To understand how a ritual of surrender became a conspiracy about control, you have to go back to a different cow. When Moses ascended Sinai, the Israelites built a golden calf. Most people read that as primitive superstition. It was neither. Every major civilization of the ancient world ran on the ox. One ox did the work of 10 people. That surplus of manpower allowed civilization itself to come about.
The bull was the engine of earthly power, and so it became the symbol of Divine power. To worship the Golden Calf was a coherent theological claim: There is a spiritual force behind productivity and dominance, and if we can give it what it needs, it will give us what we want. That is the oldest theology in the world. It is also, in the Torah’s view, the fundamental error.
The red heifer is its direct inversion. Where the calf was worshiped and stood at the center of the camp, the heifer is burned to ash and is destroyed outside the camp. The Golden Calf embodied the pursuit of power; the red heifer’s meaning is total surrender to a power and logic beyond our understanding. The sages (see Bamidbar Rabbah 19:8) put it plainly: Let the mother come and clean up the mess of her child. The red heifer is the antidote to the Golden Calf, not its fulfillment.
Owens, Carlson and Fuentes have taken this ritual, whose entire meaning is the renunciation of power, and repackaged it as a Jewish bid for world domination. That inversion would be almost comic, but it had previous dire consequences, as they weren’t the only ones who had done this mind game. Hamas cited the arrival of the red heifers in Shiloh in 2022 as one justification for the massacre of 1,200 people in southern Israel on Oct. 7, 2023.
This conspiracy, born in extremist circles, has traveled, without friction, into fringe conservative social-media platforms.
It is also factually wrong at every level. The mainstream position across virtually every major Jewish legal authority is that the Temple is not a human military project. It is not built by force and won’t be brought about by the existence of red heifers living in Israel. Rather, the Temple comes with the Messiah—and not before.
Furthermore, the Temple will not bring about Jewish domination of the globe. Isaiah 56 says it plainly: “My house shall be a house of prayer for all nations.” The world is invited in. The red heifers in Shiloh are a statement of readiness, nothing more.

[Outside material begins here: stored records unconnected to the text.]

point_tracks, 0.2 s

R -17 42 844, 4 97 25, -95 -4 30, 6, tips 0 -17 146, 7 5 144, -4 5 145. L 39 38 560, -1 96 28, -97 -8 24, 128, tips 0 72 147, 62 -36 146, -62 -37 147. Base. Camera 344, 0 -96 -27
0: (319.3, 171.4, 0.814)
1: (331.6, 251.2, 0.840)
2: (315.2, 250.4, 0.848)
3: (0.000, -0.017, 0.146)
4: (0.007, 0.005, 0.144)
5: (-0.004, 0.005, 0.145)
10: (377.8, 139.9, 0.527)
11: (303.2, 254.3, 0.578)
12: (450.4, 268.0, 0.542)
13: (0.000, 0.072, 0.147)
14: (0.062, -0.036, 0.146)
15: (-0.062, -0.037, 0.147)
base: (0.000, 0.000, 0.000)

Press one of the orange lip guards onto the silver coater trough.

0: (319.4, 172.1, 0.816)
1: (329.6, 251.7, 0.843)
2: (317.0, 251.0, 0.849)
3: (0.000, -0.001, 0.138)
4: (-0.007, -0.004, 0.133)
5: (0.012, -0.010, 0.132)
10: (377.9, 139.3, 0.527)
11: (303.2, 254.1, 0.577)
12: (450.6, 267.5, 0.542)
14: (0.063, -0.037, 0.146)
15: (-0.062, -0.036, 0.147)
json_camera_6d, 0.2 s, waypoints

We cannot impose what the world is not yet prepared to receive.
While some people have found prophecies of the messianic era to be somewhat naive, such as 19th-century assimilated German Jews who deleted references to the return to Jerusalem from the prayer book entirely, traditionalists held firm, saying simply: God will bring us back. That, too, was considered naive. Then it happened.

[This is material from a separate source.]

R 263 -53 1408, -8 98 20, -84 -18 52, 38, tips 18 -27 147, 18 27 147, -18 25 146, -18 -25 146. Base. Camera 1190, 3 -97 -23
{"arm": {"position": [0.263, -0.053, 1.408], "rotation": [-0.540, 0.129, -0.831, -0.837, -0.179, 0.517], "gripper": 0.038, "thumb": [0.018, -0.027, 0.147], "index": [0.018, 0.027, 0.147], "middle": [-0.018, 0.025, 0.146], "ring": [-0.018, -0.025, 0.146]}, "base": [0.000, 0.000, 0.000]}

The same voices spreading this red heifer conspiracy have hosted Holocaust deniers, promoted theories about Jewish involvement in political assassinations and questioned Jewish loyalty to the United States. The red heifer fits the pattern: Take something real, strip it of all context, and present it as evidence of a plot.
What the red heifer teaches is that things exist beyond human control and understanding that cannot be bent to our will. It is one of the most demanding ideas in the Torah. Instead of a lust for power and domination, it teaches that we must be humble before God’s will and always ready for his salvation.
Perhaps that is the real problem. People who have built entire platforms on the idea that someone, somewhere, is always pulling the strings find a ritual about surrendering control genuinely threatening. A Judaism that doesn’t seek power but its opposite, that reads its holiest texts as a call to humility before God rather than dominance over the world, does not fit the story they need to tell. So they invented a different one.
It’s not the red heifer that frightens Owens, Carlson and Fuentes. It is the idea that the Jews are not, in fact, what they have spent years insisting that we are.